States and localities are seeking policy options that work to cut consumption of sugary beverages for kids and adults. Many school districts, cities and states have banned sugary drinks in schools. Boston's ban is paying off, as new data indicates that the ban means high school students drink less of such beverages even when they're not in school. New York is seeking a ban on use of food stamps to purchase sugary drinks. California is seeking a ban on sugary drinks in day care settings. In addition, policymakers are looking hard at soda taxes to discourage the consumption of these beverages overall, in much the same way that tobacco taxes have discouraged the use of tobacco.
As of 2009, according to the New England Journal of Medicine, 33 states already have sales tax on soft drinks, but the taxes (mean tax rate 5.2%) “are too small to affect consumption and the revenues are not earmarked for programs related to health.” Nutrition and health groups have been working hard to convince legislators both at the federal and state level that taxes on “liquid sugar” will lower obesity rates and be a new revenue source for cash-strapped states.
In 2009, soda taxes were actively discussed as a way to pay for the Obama health care plan. The ABA spent $18.9 million in 2009 on lobbying, compared with about $668,000 in 2008, with most of the money going toward ads against a federal soft-drink tax. In the same year, soda taxes were introduced in 12 states. In 2010, some 20 states considered new taxes, or the removal of tax exemptions for these drinks. Data from CSPI indicates that states could generate a total of more than $10 billion per year by levying a tax of 7 cents per 12-ounce can of Coke or Mountain Dew and offers a “liquid candy calculator” on its website for public officials to calculate the revenue new taxes could generate.

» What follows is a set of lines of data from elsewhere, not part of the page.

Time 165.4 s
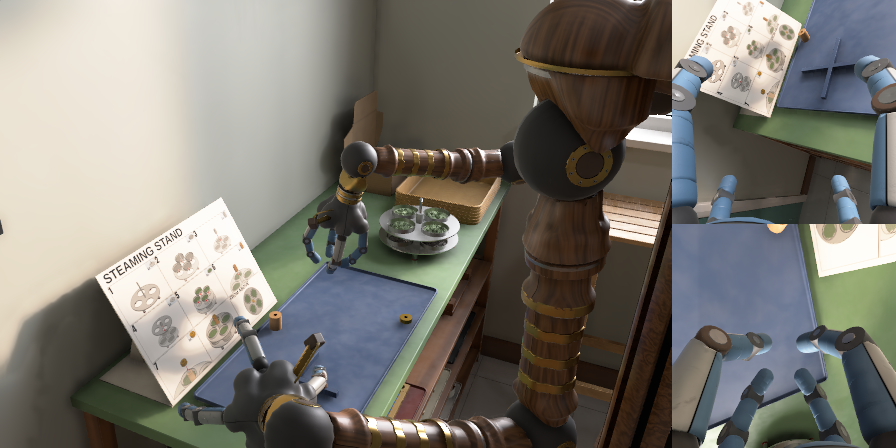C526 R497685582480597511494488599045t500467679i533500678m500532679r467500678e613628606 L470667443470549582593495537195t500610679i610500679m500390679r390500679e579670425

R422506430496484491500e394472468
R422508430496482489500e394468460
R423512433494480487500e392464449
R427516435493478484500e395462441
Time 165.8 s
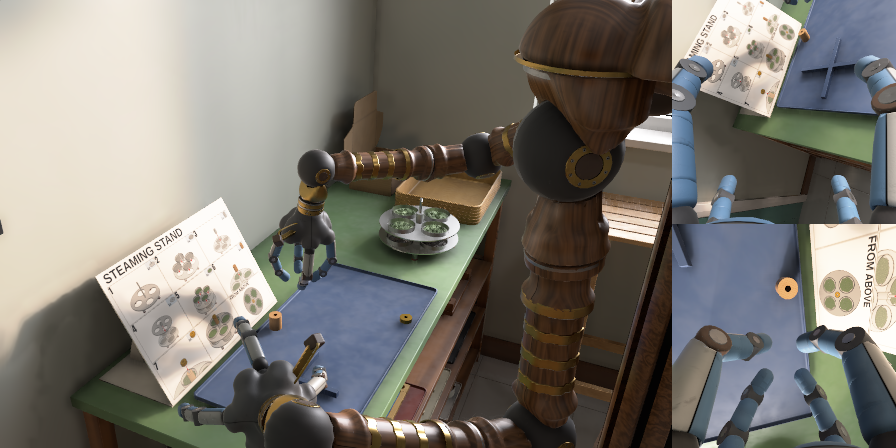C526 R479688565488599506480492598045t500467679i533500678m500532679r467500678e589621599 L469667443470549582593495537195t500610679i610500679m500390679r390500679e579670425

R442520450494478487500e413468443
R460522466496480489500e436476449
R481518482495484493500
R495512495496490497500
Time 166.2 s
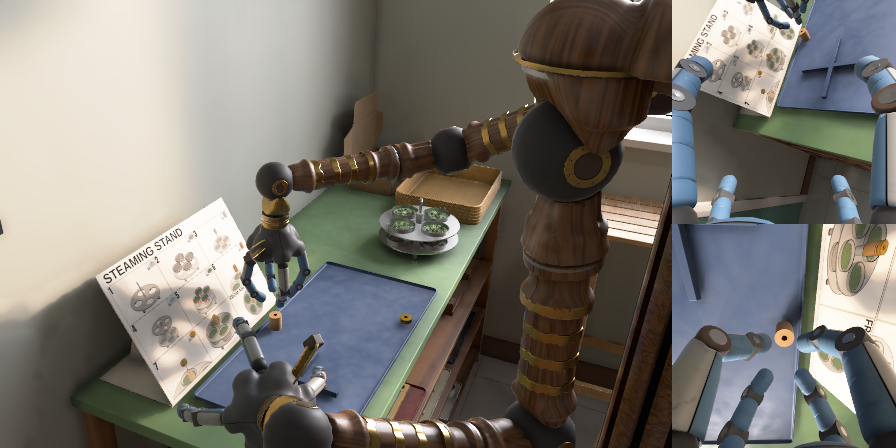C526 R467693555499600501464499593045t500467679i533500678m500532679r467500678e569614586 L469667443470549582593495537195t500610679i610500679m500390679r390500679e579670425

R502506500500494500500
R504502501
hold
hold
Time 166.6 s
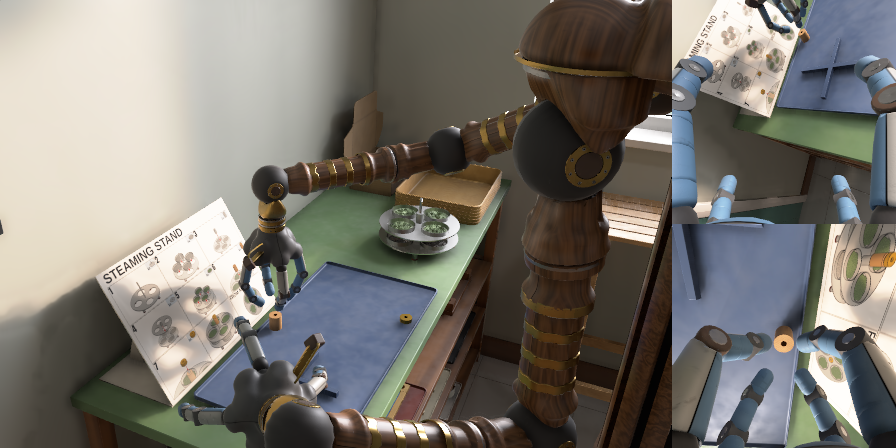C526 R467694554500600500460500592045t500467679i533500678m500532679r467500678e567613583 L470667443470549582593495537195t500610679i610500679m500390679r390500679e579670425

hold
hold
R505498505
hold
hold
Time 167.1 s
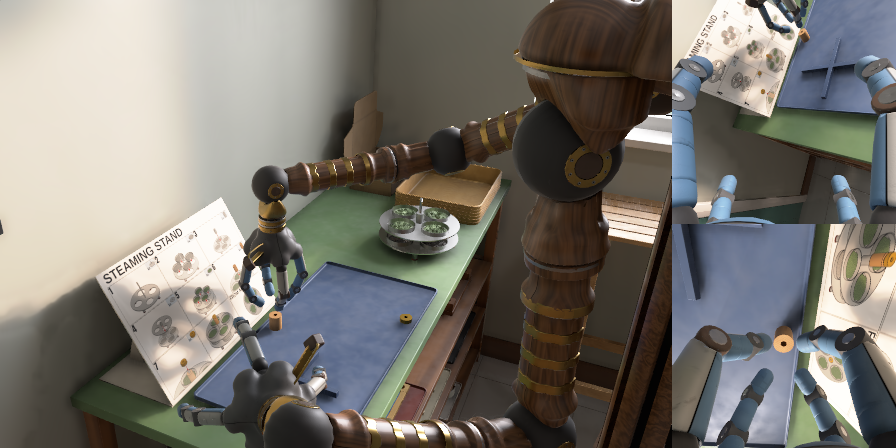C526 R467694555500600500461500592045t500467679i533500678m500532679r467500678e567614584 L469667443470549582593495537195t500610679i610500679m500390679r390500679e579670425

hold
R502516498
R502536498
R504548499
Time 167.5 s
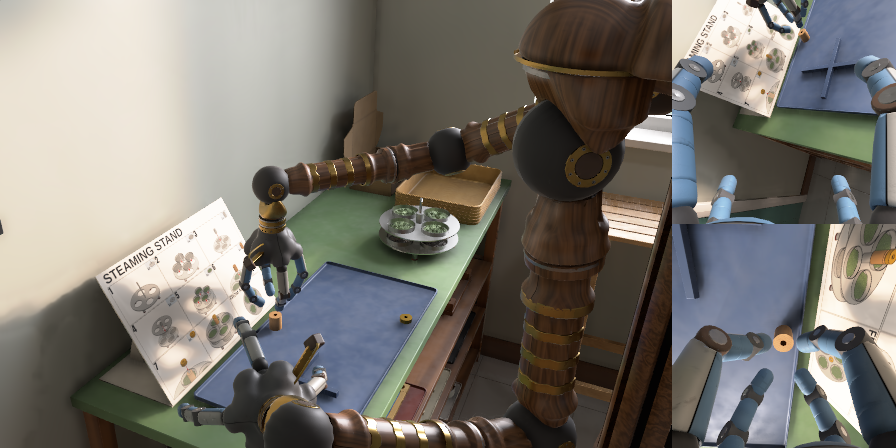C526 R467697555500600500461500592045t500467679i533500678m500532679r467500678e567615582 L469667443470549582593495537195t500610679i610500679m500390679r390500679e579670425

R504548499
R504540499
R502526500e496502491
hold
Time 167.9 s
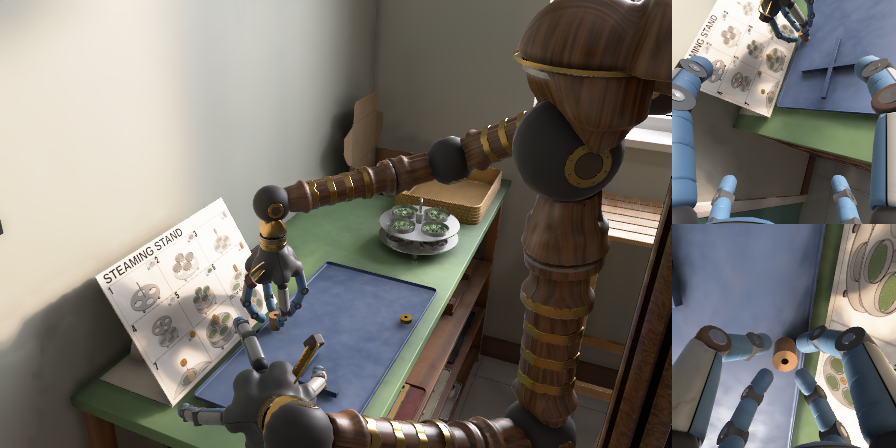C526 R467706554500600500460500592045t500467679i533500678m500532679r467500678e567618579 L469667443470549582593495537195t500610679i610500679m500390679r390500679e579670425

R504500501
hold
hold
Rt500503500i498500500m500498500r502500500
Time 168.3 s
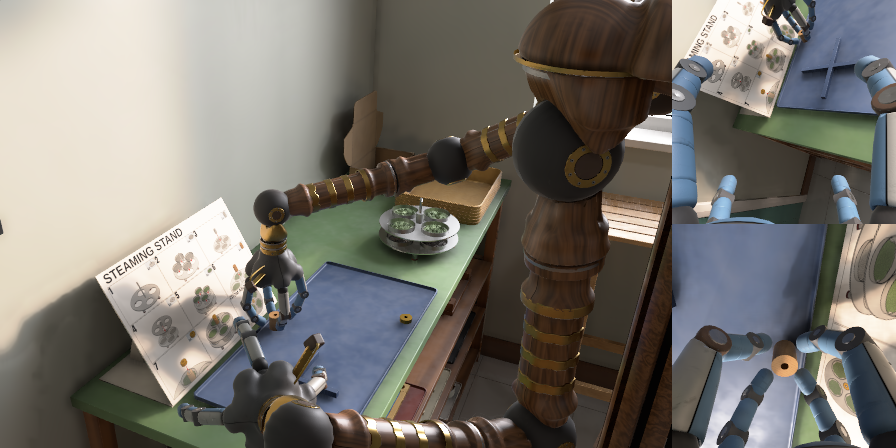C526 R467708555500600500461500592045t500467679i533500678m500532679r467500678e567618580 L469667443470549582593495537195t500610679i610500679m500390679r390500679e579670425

Coke and the ABA are campaigning hard against these measures, largely successfully. In Philadelphia, they defeated a modest tax on soft drinks by using the tobacco industry tactic of applying strategic philanthropy to purchase leverage in the form of goodwill. The ABA formed a deceptively-named front group, the Foundation for Healthy America, that they then used to funnel a $10 million donation to the Children's Hospital of Philadelphia to, of all things, expand its obesity program.
Coke and the ABA have successfully resisted bills and overturned laws imposing taxes on soft drinks in Florida — thanks to Agriculture Commissioner and ALEC alumnus Adam Putnam — New York and Washington State.

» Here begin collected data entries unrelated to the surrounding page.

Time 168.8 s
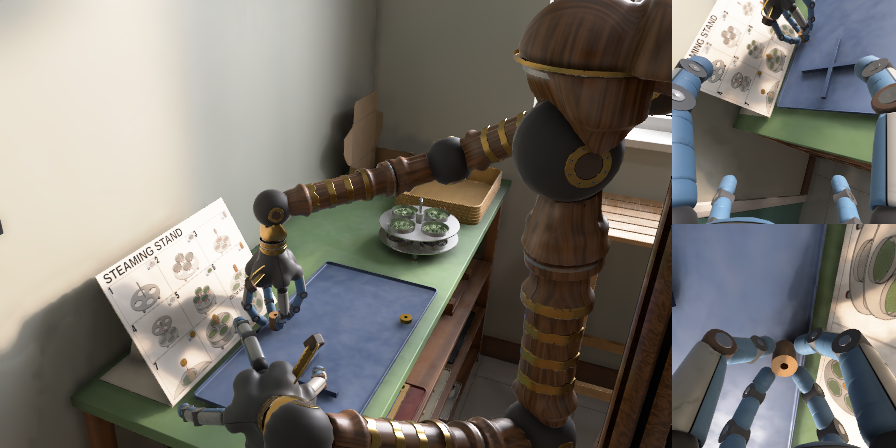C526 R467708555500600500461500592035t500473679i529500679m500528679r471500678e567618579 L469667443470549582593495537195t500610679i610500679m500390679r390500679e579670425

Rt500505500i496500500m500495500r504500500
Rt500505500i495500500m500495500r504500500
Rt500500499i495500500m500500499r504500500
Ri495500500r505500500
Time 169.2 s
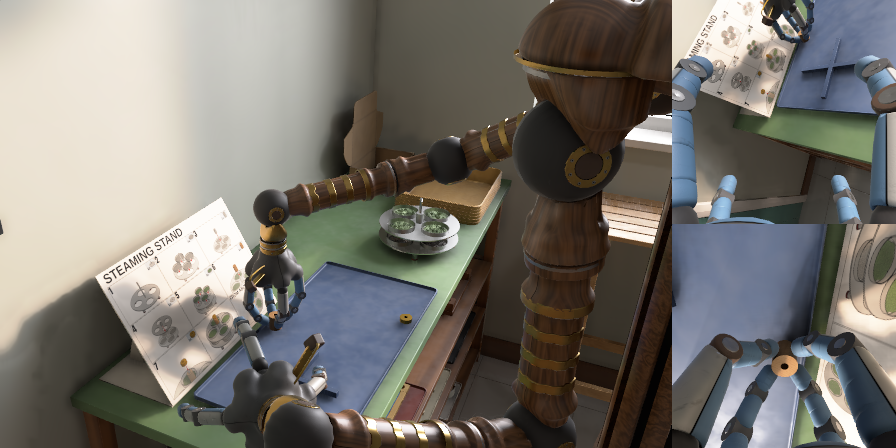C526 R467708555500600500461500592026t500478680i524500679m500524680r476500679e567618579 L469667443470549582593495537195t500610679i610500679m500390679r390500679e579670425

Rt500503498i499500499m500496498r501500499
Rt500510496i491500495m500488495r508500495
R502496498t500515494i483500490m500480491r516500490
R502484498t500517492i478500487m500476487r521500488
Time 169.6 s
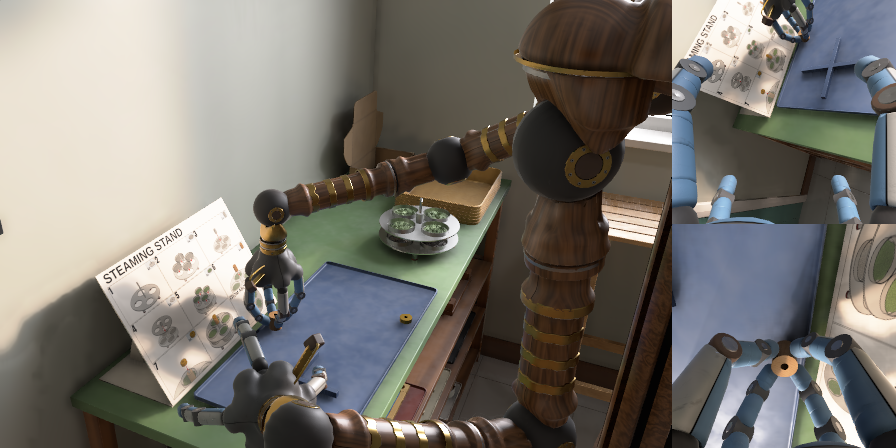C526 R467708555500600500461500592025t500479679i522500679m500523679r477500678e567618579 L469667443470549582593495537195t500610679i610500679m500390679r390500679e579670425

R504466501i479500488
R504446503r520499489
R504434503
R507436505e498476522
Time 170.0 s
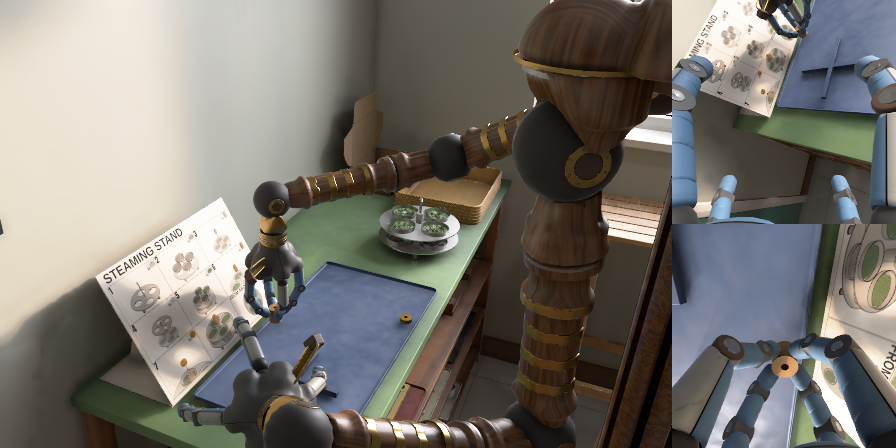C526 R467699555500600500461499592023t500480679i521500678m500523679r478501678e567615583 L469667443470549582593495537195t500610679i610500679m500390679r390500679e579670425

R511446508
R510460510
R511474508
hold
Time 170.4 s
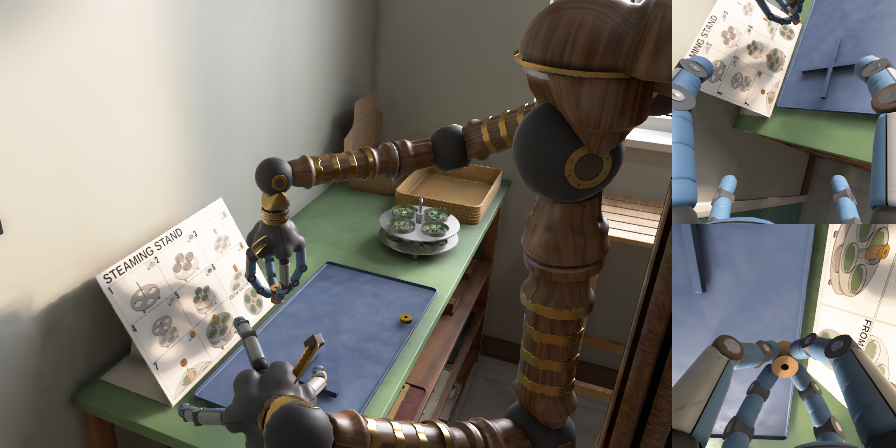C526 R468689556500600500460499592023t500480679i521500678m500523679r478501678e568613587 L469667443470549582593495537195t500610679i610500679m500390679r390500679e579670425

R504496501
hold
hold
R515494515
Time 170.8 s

Effects on “Hardworking Americans”
In 2009, when soda taxes were front page news with some frequency, the American Legislative Exchange Council (ALEC) approved “A Resolution in Opposition to Discriminatory Food and Beverage Taxes” (pdf). This fill-in-the-blank resolution is couched in pro-worker language, concluding that (fill-in-the-blank State) “fully supports hardworking Americans, and opposes all efforts — federally and on the state level — to impose discriminatory taxes on food and/or beverages.”

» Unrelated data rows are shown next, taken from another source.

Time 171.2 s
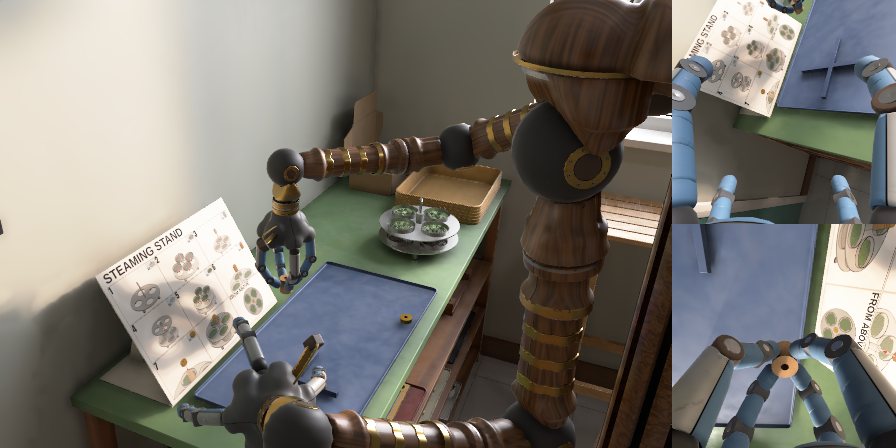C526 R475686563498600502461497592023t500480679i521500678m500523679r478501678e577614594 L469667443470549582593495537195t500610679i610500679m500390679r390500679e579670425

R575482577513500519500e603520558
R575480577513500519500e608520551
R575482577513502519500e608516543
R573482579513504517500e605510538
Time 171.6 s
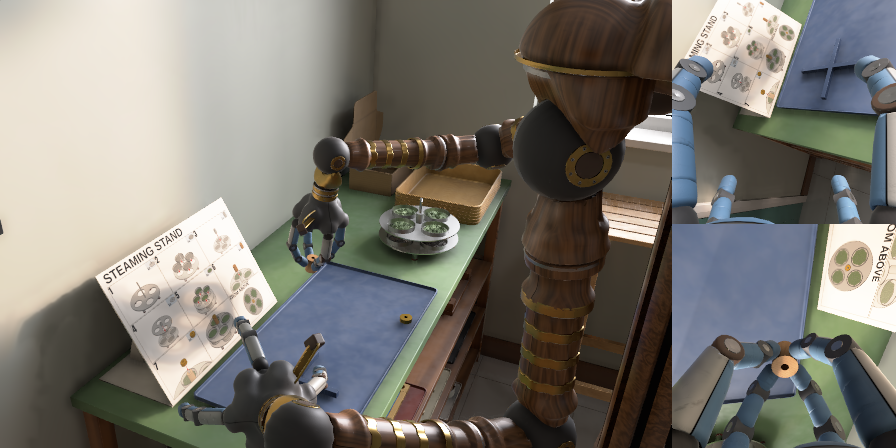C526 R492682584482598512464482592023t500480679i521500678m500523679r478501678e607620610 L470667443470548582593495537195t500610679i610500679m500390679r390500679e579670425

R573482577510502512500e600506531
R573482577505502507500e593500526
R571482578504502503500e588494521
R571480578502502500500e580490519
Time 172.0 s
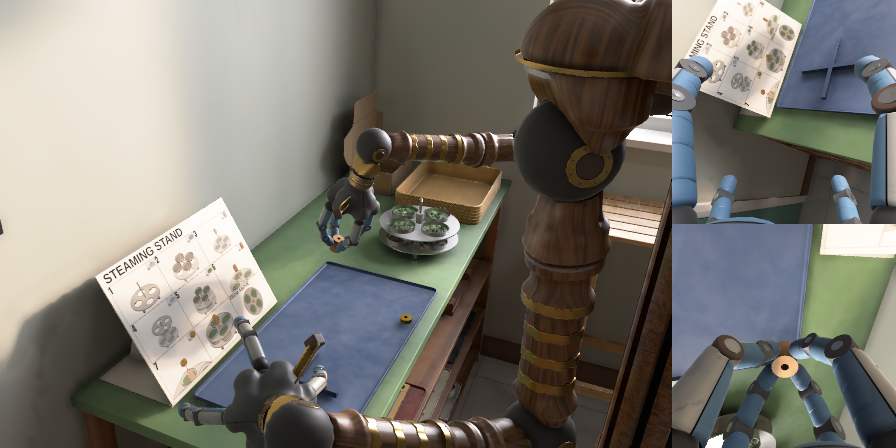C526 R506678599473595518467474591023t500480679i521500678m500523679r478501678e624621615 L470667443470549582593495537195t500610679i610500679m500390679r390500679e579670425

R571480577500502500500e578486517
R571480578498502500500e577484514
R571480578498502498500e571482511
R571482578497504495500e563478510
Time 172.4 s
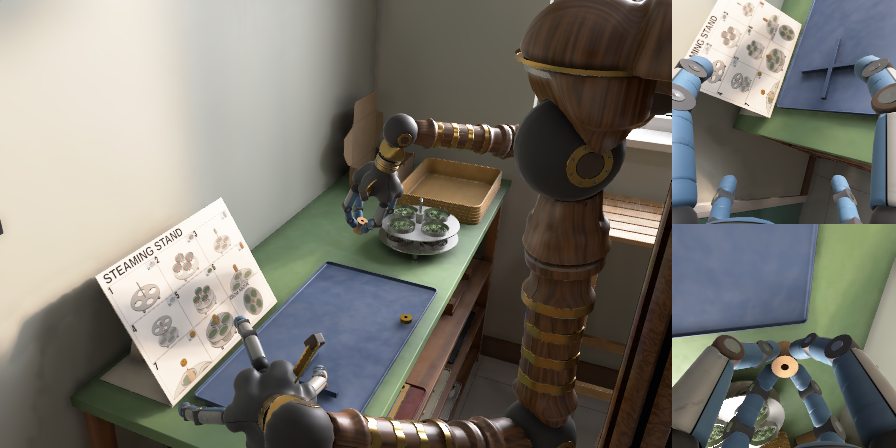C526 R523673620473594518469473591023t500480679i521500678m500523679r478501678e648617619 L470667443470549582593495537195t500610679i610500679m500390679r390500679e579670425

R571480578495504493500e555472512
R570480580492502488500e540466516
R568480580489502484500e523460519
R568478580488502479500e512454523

When ALEC and its deep-pocketed corporate members like Coke cry “discrimination” and claim to support “hardworking Americans,” consumers should take a closer look at Coke's legislative and marketing agenda.
It is hard to imagine why a name-brand corporation like Coke wants to associate itself with the far-right policies of ALEC, such as ALEC's voter suppression bills which disenfranchise college students in states like Wisconsin, ALEC efforts to privatize Medicare and Social Security and ALEC's immigrant bashing policies.